3.3 Evaluation Indicators

Performance evaluation of a classification model generally confirms the results by comparing actual and predicted values. This study uses three evaluation metrics: accuracy, F1-score, and area under the curve (AUC) [28].

Table 1.

Model configuration
Model Base model Data format
General Model
LR Logistic regression Tabular data
RF Random forest Tabular data
XGBoost XGBoost Tabular data
ANN ANN Tabular data
CNN(a) CNN Image data
CNN(b) CNN Image data
Time Series Model
LSTM(a) LSTM Time series data
LSTM(b) LSTM Time series data
BiLSTM Bidirectional LSTM Time series data
CNN-LSTM(a) 1-dimension CNN, LSTM Image-time series data
CNN-LSTM(b) 2-dimension CNN, LSTM Image-time series data
3.4 XAI Design

The performance of the General Model and the Time Series Model are compared, and the SHAP method is applied to the model that showed the best performance. SHAP provides explanatory power in two ways: First, Global Interpretation quantifies and visualizes the contribution of each variable, providing an analysis of their relative importance from a model-wide perspective. Second, Local Interpretation focuses on specific data and allows you to visually examine the variables contributed to the prediction result. The visual representations of the interpretation for each model type are expressed based on the same data.

4. Experiment and Result Analysis

4.1 Experiment Data

This study used personal loan-related data released by the U.S. Lending Club. It contains information about the loan applicants including their repayment histories. Our objective is to classify the likelihood of individual defaults.

The dataset spans from 2007 to 2020 and contains a total of 2,925,493 entries. It comprises 141 independent variables, including credit limit balance, average account balance, loan amount, credit rating, with the dependent variable being ‘loan_status.’ The individuals in the data reside in the United States and the dataset includes details on the company, location, and credit information for loans.

4.2 Data Processing

4.2.1 Preprocessing

Loan data consists of numerous variables, presenting challenges when applying analysis models. Consequently, it is essential to reduce the number of data variables.

First, we investigate missing values for each variable. When variables with a high rate of missing values are assigned with substitute values, it can impact predictions. Therefore, in this study, such variables will be excluded. Additionally, variables that are not significantly associated with the prediction of default will be excluded. This includes variables related to pre-loan execution, investors in the loan, and any factors that do not have a meaningful connection with the load itself.

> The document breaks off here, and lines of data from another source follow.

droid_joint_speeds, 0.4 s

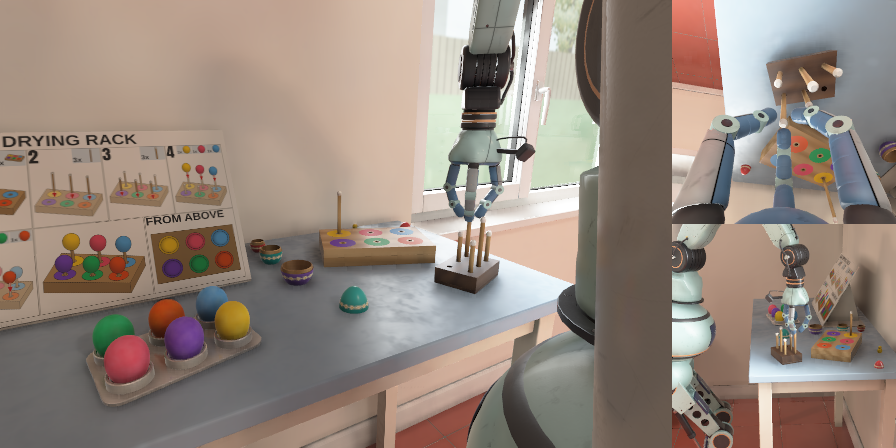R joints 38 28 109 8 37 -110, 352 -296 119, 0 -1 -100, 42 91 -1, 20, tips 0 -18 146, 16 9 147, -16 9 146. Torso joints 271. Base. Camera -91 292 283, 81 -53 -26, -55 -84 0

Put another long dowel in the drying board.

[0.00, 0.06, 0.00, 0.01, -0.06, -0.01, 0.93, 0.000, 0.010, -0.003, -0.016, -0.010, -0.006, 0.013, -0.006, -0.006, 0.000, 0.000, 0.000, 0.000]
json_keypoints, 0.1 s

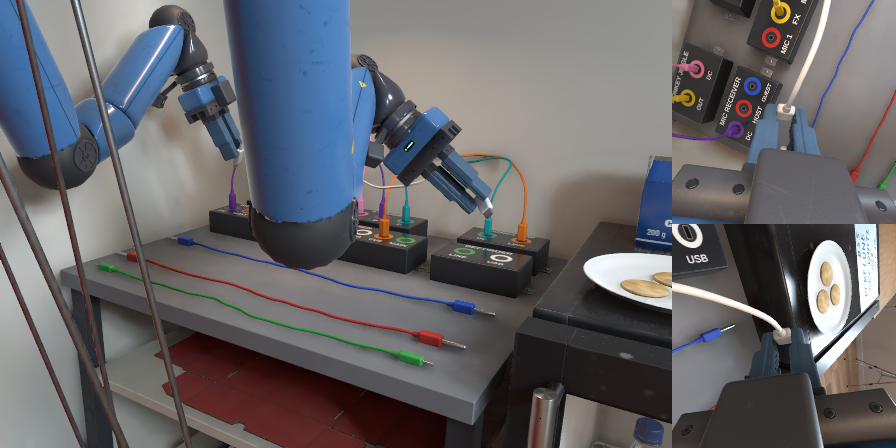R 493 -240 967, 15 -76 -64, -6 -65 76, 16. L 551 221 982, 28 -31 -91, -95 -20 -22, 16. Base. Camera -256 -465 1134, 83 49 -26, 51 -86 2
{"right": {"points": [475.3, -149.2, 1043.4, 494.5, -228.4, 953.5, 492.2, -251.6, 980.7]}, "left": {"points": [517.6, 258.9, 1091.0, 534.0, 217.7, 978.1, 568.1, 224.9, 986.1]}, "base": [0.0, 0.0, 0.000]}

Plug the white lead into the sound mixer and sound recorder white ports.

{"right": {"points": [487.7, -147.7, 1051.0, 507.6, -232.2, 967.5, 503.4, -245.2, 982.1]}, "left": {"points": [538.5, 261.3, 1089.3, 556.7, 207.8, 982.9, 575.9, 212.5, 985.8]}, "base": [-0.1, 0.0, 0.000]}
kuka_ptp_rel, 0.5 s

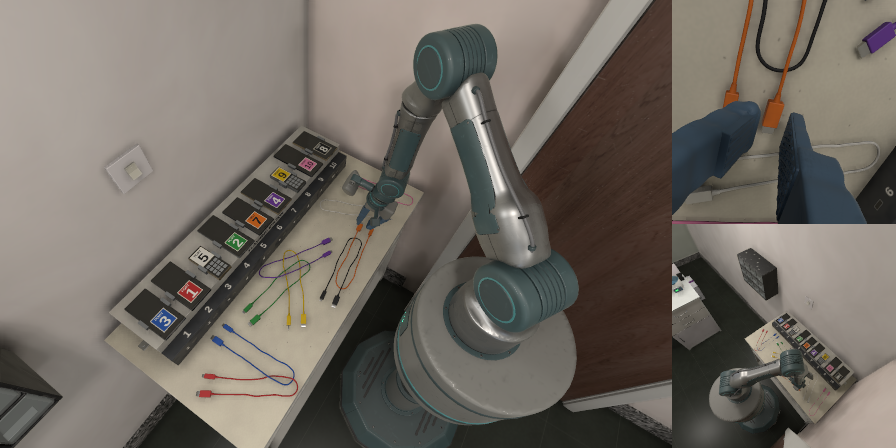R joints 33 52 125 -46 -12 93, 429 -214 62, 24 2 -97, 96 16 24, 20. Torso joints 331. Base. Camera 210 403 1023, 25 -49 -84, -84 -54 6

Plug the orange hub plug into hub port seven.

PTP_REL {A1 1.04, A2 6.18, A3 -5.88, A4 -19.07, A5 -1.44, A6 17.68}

The principal component analysis calculates the principal component with the highest eigenvalue, thereby selecting the most important variables. Furthermore, we intentionally choose the final variable based on their importance and scalability in predictions. Categorical variables are converted to numeric values using the one-hot-encoding method [29]. Among them, ‘emp_length’ and ‘grade’ are converted to numeric data through variable abstraction. Ultimately, this process results in a refined dataset consisting of 47 variables.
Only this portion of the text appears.